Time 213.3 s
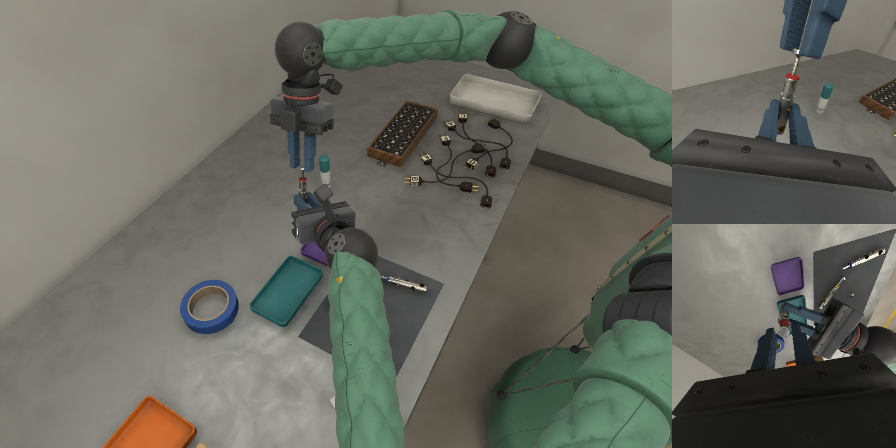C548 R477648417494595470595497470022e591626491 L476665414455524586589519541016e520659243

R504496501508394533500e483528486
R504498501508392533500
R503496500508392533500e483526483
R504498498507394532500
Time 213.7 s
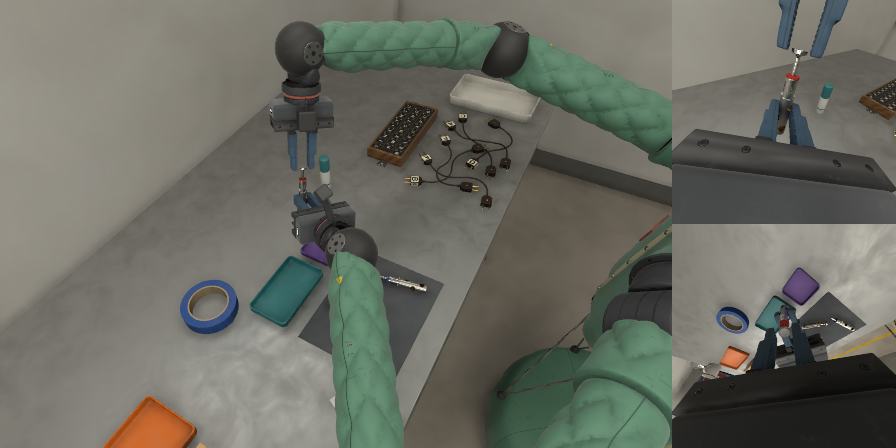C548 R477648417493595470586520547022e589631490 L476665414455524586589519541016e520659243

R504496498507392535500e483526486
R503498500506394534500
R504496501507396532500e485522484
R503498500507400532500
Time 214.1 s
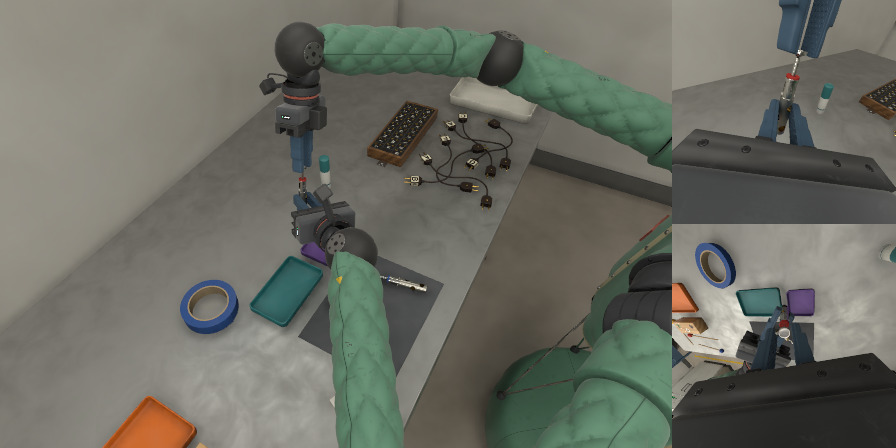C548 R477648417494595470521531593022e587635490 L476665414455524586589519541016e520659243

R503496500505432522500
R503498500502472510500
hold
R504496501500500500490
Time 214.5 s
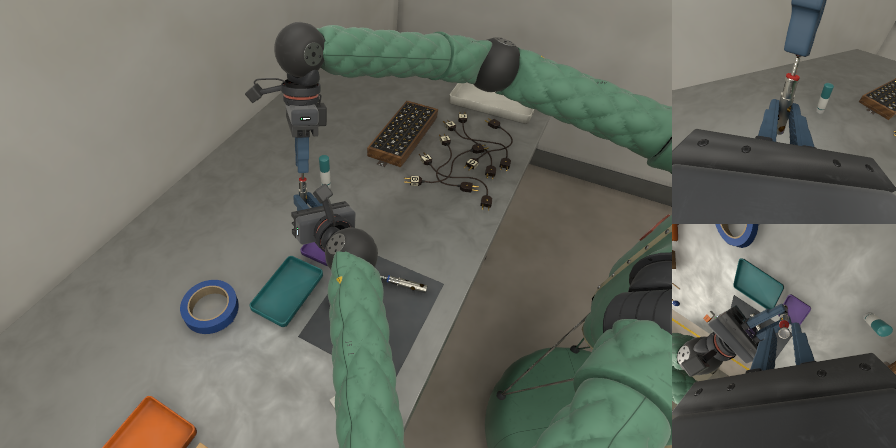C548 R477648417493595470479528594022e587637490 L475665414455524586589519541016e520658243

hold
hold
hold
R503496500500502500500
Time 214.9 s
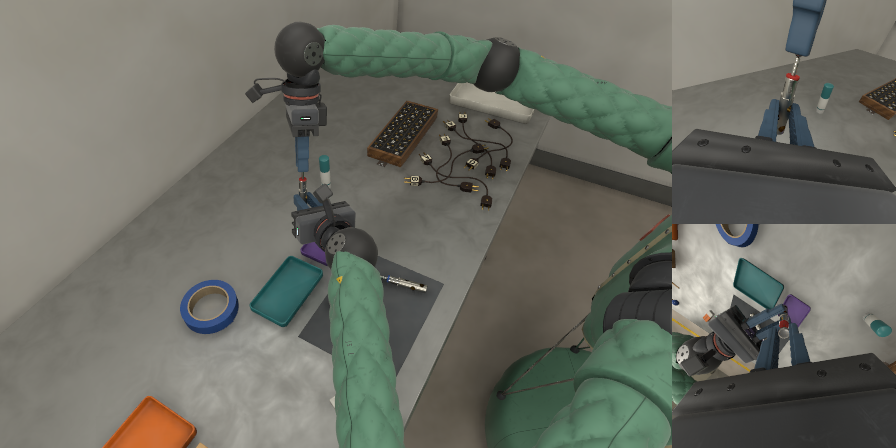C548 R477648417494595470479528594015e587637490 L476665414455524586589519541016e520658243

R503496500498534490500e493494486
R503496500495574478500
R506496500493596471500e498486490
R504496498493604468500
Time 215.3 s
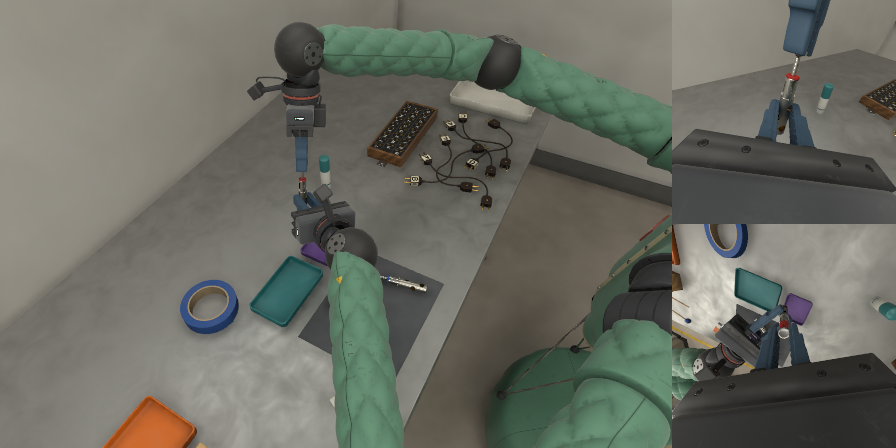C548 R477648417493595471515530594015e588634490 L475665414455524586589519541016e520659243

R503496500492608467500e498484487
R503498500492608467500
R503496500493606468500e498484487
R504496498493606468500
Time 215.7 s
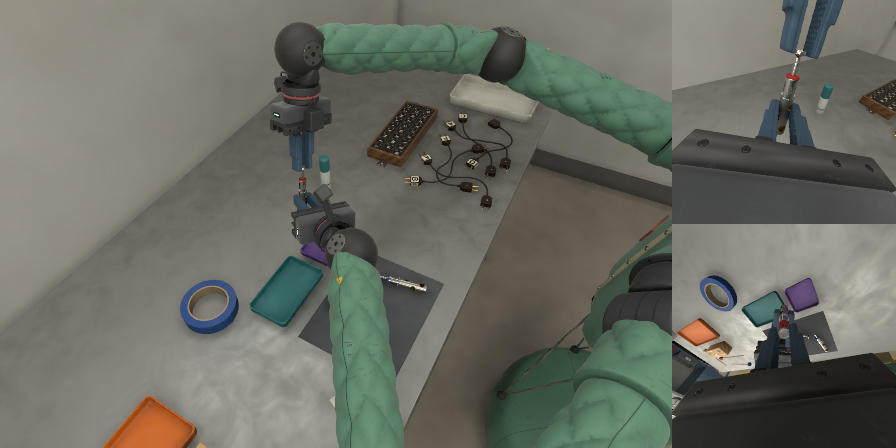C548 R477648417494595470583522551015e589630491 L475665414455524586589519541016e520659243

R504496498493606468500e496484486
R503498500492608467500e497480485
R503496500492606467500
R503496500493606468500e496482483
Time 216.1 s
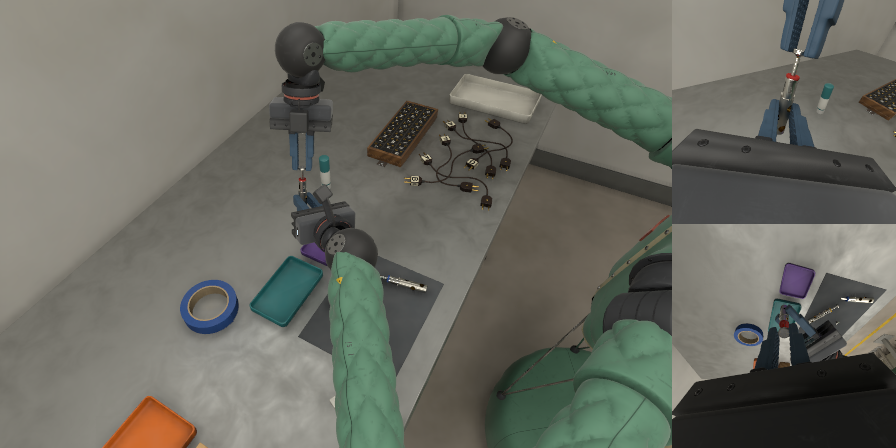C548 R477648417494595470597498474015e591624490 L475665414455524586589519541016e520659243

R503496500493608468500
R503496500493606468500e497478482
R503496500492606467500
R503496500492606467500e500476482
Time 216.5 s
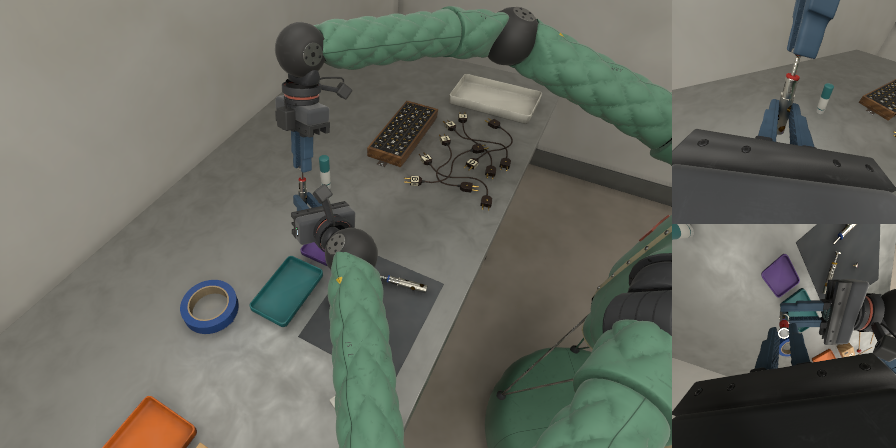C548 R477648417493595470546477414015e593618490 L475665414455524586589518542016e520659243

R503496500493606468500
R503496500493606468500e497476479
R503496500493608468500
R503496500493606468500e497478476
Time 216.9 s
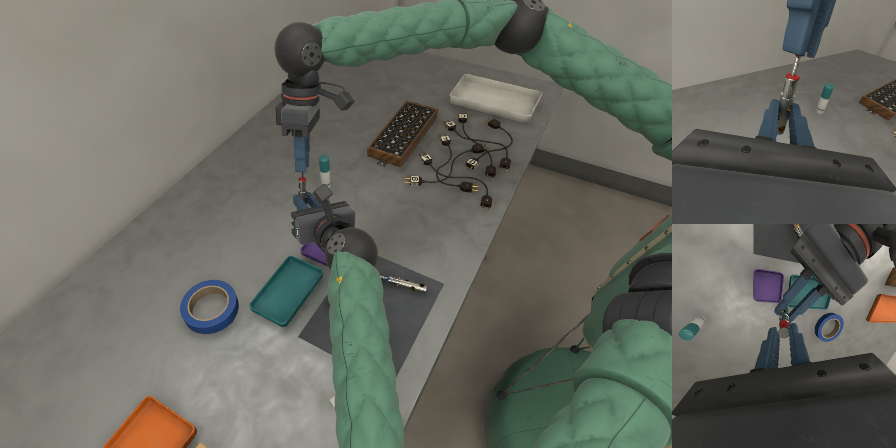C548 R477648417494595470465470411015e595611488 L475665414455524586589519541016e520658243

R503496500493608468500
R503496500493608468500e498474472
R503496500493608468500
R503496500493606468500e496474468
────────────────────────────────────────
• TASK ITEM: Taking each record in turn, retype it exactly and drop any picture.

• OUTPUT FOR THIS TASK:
Time 213.3 s
C548 R477648417494595470595497470022e591626491 L476665414455524586589519541016e520659243

R504496501508394533500e483528486
R504498501508392533500
R503496500508392533500e483526483
R504498498507394532500
Time 213.7 s
C548 R477648417493595470586520547022e589631490 L476665414455524586589519541016e520659243

R504496498507392535500e483526486
R503498500506394534500
R504496501507396532500e485522484
R503498500507400532500
Time 214.1 s
C548 R477648417494595470521531593022e587635490 L476665414455524586589519541016e520659243

R503496500505432522500
R503498500502472510500
hold
R504496501500500500490
Time 214.5 s
C548 R477648417493595470479528594022e587637490 L475665414455524586589519541016e520658243

hold
hold
hold
R503496500500502500500
Time 214.9 s
C548 R477648417494595470479528594015e587637490 L476665414455524586589519541016e520658243

R503496500498534490500e493494486
R503496500495574478500
R506496500493596471500e498486490
R504496498493604468500
Time 215.3 s
C548 R477648417493595471515530594015e588634490 L475665414455524586589519541016e520659243

R503496500492608467500e498484487
R503498500492608467500
R503496500493606468500e498484487
R504496498493606468500
Time 215.7 s
C548 R477648417494595470583522551015e589630491 L475665414455524586589519541016e520659243

R504496498493606468500e496484486
R503498500492608467500e497480485
R503496500492606467500
R503496500493606468500e496482483
Time 216.1 s
C548 R477648417494595470597498474015e591624490 L475665414455524586589519541016e520659243

R503496500493608468500
R503496500493606468500e497478482
R503496500492606467500
R503496500492606467500e500476482
Time 216.5 s
C548 R477648417493595470546477414015e593618490 L475665414455524586589518542016e520659243

R503496500493606468500
R503496500493606468500e497476479
R503496500493608468500
R503496500493606468500e497478476
Time 216.9 s
C548 R477648417494595470465470411015e595611488 L475665414455524586589519541016e520658243

R503496500493608468500
R503496500493608468500e498474472
R503496500493608468500
R503496500493606468500e496474468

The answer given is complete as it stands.